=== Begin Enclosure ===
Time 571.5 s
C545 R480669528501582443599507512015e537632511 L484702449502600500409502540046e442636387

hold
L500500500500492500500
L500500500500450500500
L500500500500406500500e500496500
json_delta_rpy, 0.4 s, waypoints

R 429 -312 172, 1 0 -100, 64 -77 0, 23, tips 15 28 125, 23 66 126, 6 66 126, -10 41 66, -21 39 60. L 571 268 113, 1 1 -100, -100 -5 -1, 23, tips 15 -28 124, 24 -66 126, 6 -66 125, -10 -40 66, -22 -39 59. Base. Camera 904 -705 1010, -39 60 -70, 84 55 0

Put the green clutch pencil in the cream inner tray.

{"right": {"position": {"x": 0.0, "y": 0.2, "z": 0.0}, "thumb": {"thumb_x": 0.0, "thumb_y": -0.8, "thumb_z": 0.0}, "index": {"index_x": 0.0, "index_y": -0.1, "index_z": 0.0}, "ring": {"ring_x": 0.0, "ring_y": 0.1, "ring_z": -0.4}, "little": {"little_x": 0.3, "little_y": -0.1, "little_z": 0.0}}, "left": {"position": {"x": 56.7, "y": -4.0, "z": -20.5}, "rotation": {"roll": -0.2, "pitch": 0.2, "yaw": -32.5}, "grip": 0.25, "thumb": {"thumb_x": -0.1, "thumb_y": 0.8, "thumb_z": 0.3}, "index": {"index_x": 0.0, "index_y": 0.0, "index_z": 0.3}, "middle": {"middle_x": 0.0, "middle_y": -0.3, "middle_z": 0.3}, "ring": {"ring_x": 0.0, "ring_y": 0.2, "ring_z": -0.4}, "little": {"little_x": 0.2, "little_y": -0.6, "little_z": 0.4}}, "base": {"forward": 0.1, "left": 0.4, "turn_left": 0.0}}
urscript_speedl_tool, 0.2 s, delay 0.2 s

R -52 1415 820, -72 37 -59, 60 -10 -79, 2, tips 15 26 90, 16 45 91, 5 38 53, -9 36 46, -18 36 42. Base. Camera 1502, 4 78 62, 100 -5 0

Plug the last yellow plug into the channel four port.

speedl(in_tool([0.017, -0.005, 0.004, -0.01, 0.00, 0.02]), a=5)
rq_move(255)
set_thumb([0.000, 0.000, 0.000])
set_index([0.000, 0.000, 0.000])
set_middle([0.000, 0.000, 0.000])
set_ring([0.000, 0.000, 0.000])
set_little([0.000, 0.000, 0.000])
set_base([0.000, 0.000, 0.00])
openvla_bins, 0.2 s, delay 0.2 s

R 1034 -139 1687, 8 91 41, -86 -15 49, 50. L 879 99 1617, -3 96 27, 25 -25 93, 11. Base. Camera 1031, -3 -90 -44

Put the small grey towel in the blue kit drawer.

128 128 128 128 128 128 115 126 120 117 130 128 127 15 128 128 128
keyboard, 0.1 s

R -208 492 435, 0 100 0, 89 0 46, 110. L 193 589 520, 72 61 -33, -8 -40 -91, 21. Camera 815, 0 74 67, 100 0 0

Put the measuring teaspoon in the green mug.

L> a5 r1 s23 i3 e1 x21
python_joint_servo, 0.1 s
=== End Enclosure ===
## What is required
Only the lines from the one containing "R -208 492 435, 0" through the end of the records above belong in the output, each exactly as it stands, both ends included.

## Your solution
R -208 492 435, 0 100 0, 89 0 46, 110. L 193 589 520, 72 61 -33, -8 -40 -91, 21. Camera 815, 0 74 67, 100 0 0

Put the measuring teaspoon in the green mug.

L> a5 r1 s23 i3 e1 x21
python_joint_servo, 0.1 s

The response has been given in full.